Note
The dataset
data type is not recommended. To
work with heterogeneous data, use the MATLAB®
table
data type instead. See MATLAB
table
documentation for more information.
The MATLAB Variables editor provides a convenient interface for viewing, modifying, and plotting dataset arrays.
First, load the sample data set,
hospital
.
load hospital
hospital
, is created in the MATLAB workspace.The dataset array has 100 observations and 7 variables.
To open hospital
in the Variables editor, click Open
Variable, and select hospital
.
The Variables editor opens, displaying the contents of the dataset array (only the first 10 observations are shown here).
In the Variables editor, you can see the names of the seven variables along the top row, and the observations names down the first column.
You can modify variable and observation names by double-clicking a name, and then typing new text.
All changes made in the Variables editor are also sent to the command line.
The sixth variable in the data set, BloodPressure
, is a numeric
array with two columns. The first column shows systolic blood pressure, and the
second column shows diastolic blood pressure. Click the arrow that appears on the
right side of the variable name cell to see the units and description of the
variable. You can type directly in the units and description fields to modify the
text. The variable data type and size are shown under the variable description.

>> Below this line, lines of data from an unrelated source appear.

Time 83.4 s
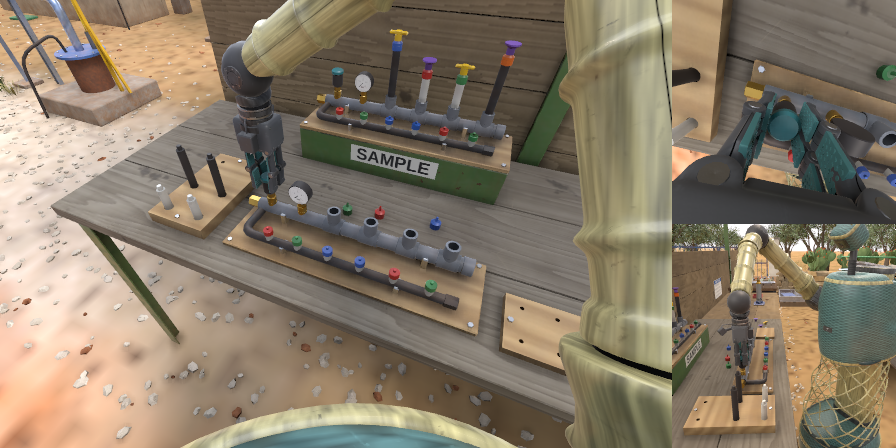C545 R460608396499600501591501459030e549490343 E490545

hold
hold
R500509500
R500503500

You can reorder variables in a dataset array using the Variables editor. Hover over the left side of a variable name cell until a four-headed arrow appears.

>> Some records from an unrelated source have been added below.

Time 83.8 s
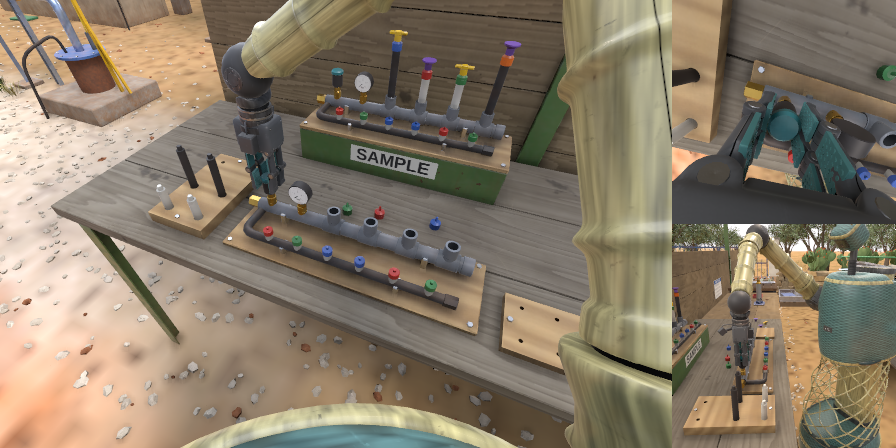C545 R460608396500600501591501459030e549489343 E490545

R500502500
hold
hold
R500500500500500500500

After the arrow appears, click and drag the variable column to a new location.
The command for the variable reordering appears in the command line.

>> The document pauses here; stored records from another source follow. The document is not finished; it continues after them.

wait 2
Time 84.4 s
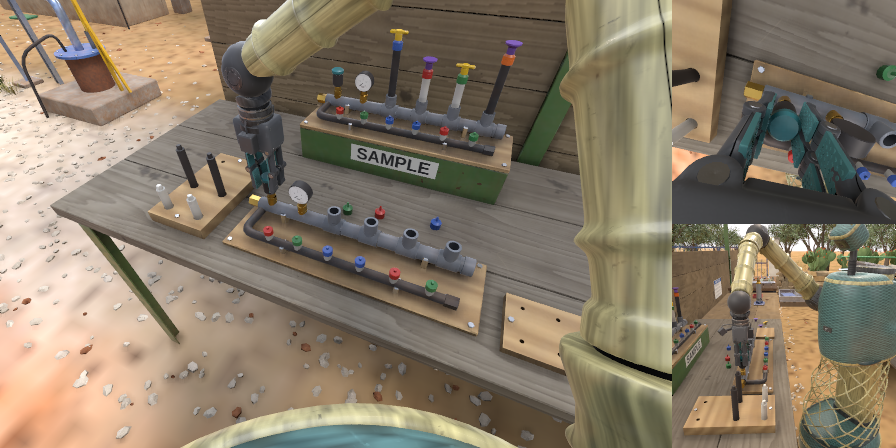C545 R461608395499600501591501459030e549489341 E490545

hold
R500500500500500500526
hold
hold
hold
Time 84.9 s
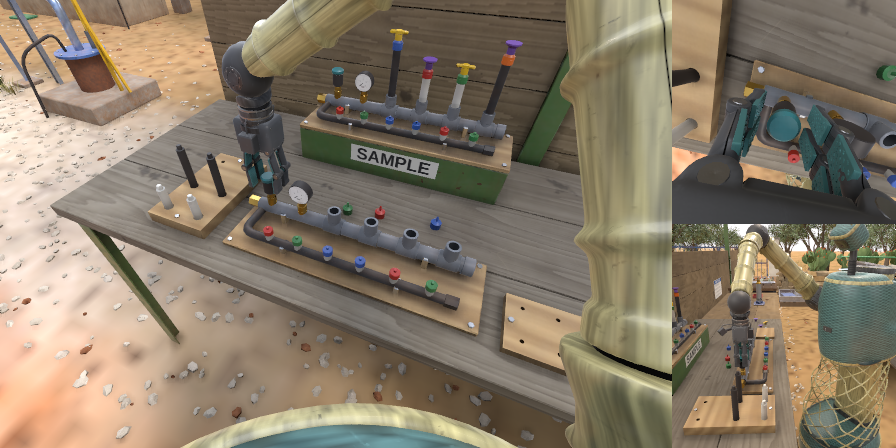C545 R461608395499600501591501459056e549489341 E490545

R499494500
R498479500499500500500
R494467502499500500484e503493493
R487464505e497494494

You can delete a variable in the Variables editor by selecting the variable column, right-clicking, and selecting Delete Column Variable(s).
The command for the variable deletion appears in the command line.
You can enter new data values directly into the Variables editor. For example, you
can add a new patient observation to the hospital
data set. To
enter a new last name, add a character vector to the end of the variable
LastName
.
The variable Gender
is a nominal
array. The
levels of the categorical variable appear in a drop-down list when you double-click
a cell in the Gender
column. You can choose one of the levels
previously used, or create a new level by selecting New
Item.
You can continue to add data for the remaining variables.
To change the observation name, click the observation name and type the new name.
The commands for entering the new data appear at the command line.
Notice the warning that appears after the first assignment. When you enter the first piece of data in the new observation row—here, the last name—default values are assigned to all other variables. Default assignments are:
0
for numeric variables
<undefined>
for categorical variables
[]
for cell arrays
You can also copy and paste data from one dataset array to another using the Variables editor.
You can use the Variables editor to sort dataset array observations by the values
of one or more variables. To sort by gender, for example, select the variable
Gender
. Then click Sort, and choose to
sort rows by ascending or descending values of the selected variable.
When sorting by variables that are cell arrays of character vectors
or of nominal data type, observations are sorted alphabetically. For ordinal
variables, rows are sorted by the ordering of the levels. For example, when the
observations of hospital
are sorted by the values in
Gender
, the females are grouped together, followed by the males.
To sort by the values of multiple variables, press Ctrl while you select multiple variables.
When you use the Variables editor to sort rows, it is the same as calling
sortrows
. You can see this at the command line after
executing the sorting.
You can select a subset of data from a dataset array in the Variables editor, and
create a new dataset array from the selection. For example, to create a dataset
array containing only the variables LastName
and
Age
:
Hold Ctrl while you click the variables
LastName
and Age
.
Right-click, and select New Workspace Variable from Selection > New Dataset Array.
The new dataset array appears in the Workspace window with the name
hospital1
. The Command Window shows the commands that execute
the selection.
You can use the same steps to select any subset of data. To select observations according to some logical condition, you can use a combination of sorting and selecting. For example, to create a new dataset array containing only males aged 45 and older:
Sort the observations of hospital
by the values in
Gender
and Age
,
descending.
Select the male observations with age 45 and older.
Right-click, and select New Workspace Variables from Selection > New Dataset Array. The new dataset array, hospital2
, is
created in the Workspace window.
You can rename the dataset array in the Workspace window.
You can plot data from a dataset array using plotting options in the Variables editor. Available plot choices depend on the data types of variables to be plotted.
For example, if you select the variable Age
, you can see in the
Plots tab some plotting options that are appropriate for
a univariate, numeric variable.
Sometimes, there are plot options for multiple variables, depending on their data
types. For example, if you select both Age
and
Gender
, you can draw box plots of age, grouped by gender.